# elliptic regularity on manifolds

Hello!

I'm reading the book of T. Aubin Some nonlinear problems in Riemannian geometry. In chapter 3 he introduces elliptic operators on manifolds, but then he gives regularity results for elliptic operators on bounded open sets of $\mathbb{R}^n$. How these results extend to the manifold setting? More precisely, let $(M,g)$ be a $n$-dimensional smooth compact Riemannian manifold without boundary, $T$ be a linear elliptic differential operator of order $2m$ with (in local coordinates) smooth coefficients.
Let $f\in L^{p}\left(M\right)$ with $1< p<\infty$ and suppose there exist $u\in L^{q}\left(M\right)$ with $1< q<\infty$ s.t. $$\int_{M}u T^{*}\left(v\right)=\int_{M}fv$$ for all $v\in C^{\infty}\left(M\right)$ with $T^{*}$ the adjoint of $T$ w.r.t. the metric $g$. What can be said about $u$? Which kind of estimates does it satisfy? How can i use the theory on bounded open sets of euclidean spaces to get elliptic estimates on $u$?

EDIT: I'd like to prove the following proposition: Let $\left(M,g\right)$ compact Riemannian manifold without boundary, $T$ a linear elliptic operator of order $2m$ with smooth coefficients.
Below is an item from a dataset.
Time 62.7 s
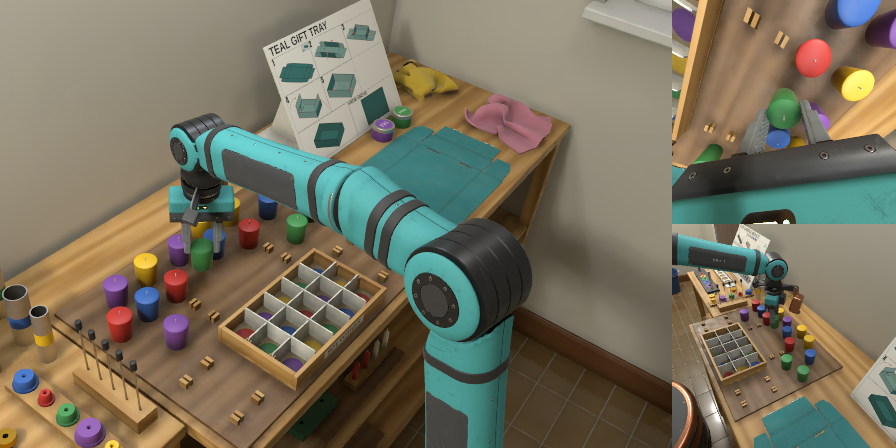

Let $f\in L^{p}\left(M\right)$ with $1< p<\infty$ and suppose there exist $u\in L^{q}\left(M\right)$ with $1< q<\infty$ s.t. $$\int_{M}u T^{*}\left(v\right)=\int_{M}fv$$ for all $v\in C^{\infty}\left(M\right)$ with $T^{*}$ the adjoint of $T$ w.r.t. the metric $g$. Then $u\in W^{2m,p}\left(M\right)$ and satisfies the estimate

$$\left\|u\right\|_{W^{2m,p}\left(M\right)} \le \left(M,T,g,m,p\right)\left(\left\|f\right\|_{L^{p}\left(M\right)}+ \left\|u\right\|_{L^{p}\left(M\right)} \right)$$

Proof (tentative): I do the convolution $u_k = J_{\frac{1}{k}} \star u$ with $J_{\epsilon}$ the smoothing kernel. So i have

$$u_k\rightarrow u$$

in $L^{q}$ moreover for every $v\in C^{\infty}\left(M\right)$

$$\lim_{k\rightarrow +\infty}\int_{M}T\left(u_k\right)v=\lim_{k\rightarrow +\infty}\int_{M}u_k T^{*}\left(v\right)=\int_{M}u T^{*}\left(v\right)=\int_{M}f v$$

so $T\left(u_k\right)$ converges weakly in $L^p\left(M\right)$ to $f$ and because of this

$$\left\|T\left(u_k\right)\right\|_{L^{p}\left(M\right)}\leq C\left(f\right)$$

Now take an open covering $\lbrace B_{r,j}\rbrace_{j\in J}$ with $B_{r,j}$ open sets diffeomorphic to balls of radius $r$ sufficiently small and $\chi_j$ cutoff functions s.t. $\chi_{j}=1$ identically on $B_{2r,j}$ and $\chi_{j}=0$ identically outside $B_{3r,j}$. By Local theory i have that

$$\left\|\chi_j u_k\right\|_{W^{2m,p}\left(B_{3r,j}\right)}\leq C_j\left(\left\|T\left(\chi_j u_k\right)\right\|_{L^p\left(B_{3r,j}\right)}+ \left\|\chi_j u_k\right\|_{L^p\left(B_{3r,j}\right)}\right)\leq C_j\left(\left\|T\left(\chi_j u_k\right)\right\|_{L^p\left(B_{3r,j}\right)}+ \left\|u_k\right\|_{L^p\left(M\right)}\right)$$

Thanks to Deane i made some steps forward,

$$\left\|\chi_j u_k\right\|_{W^{2m,p}\left(B_{3r,j}\right)}\leq C_j\left(\left\|\chi_j T\left(u_k\right)\right\|_{L^p\left(B_{3r,j}\right)}+ \left\|u_k\right\|_{L^p\left(M\right)} + C_j\left(T\right)\left\|\chi_j \right\|_{W^{2m,\infty}\left(B_{3r,j}\right)}\left\|u_k\right\|_{W^{2m-1,p}\left(B_{3r,j}\right)}\right)$$

that becomes

$$\left\|\chi_j u_k\right\|_{W^{2m,p}\left(B_{3r,j}\right)}\leq C_j\left(\left\|T\left(u_k\right)\right\|_{L^p\left(M\right)}+ \left\|u_k\right\|_{L^p\left(M\right)} + C_j\left(T\right)\left\|\chi_j \right\|_{W^{2m,\infty}\left(B_{3r,j}\right)}\left\|u_k\right\|_{W^{2m-1,p}\left(B_{3r,j}\right)}\right)$$

By Ehrling's lemma (thm $7.30$ of Renardy-Rogers book Introduction to PDEs) i have that $\forall \epsilon_j>0$ exist $c\left(\epsilon_j\right)>0$ s.t.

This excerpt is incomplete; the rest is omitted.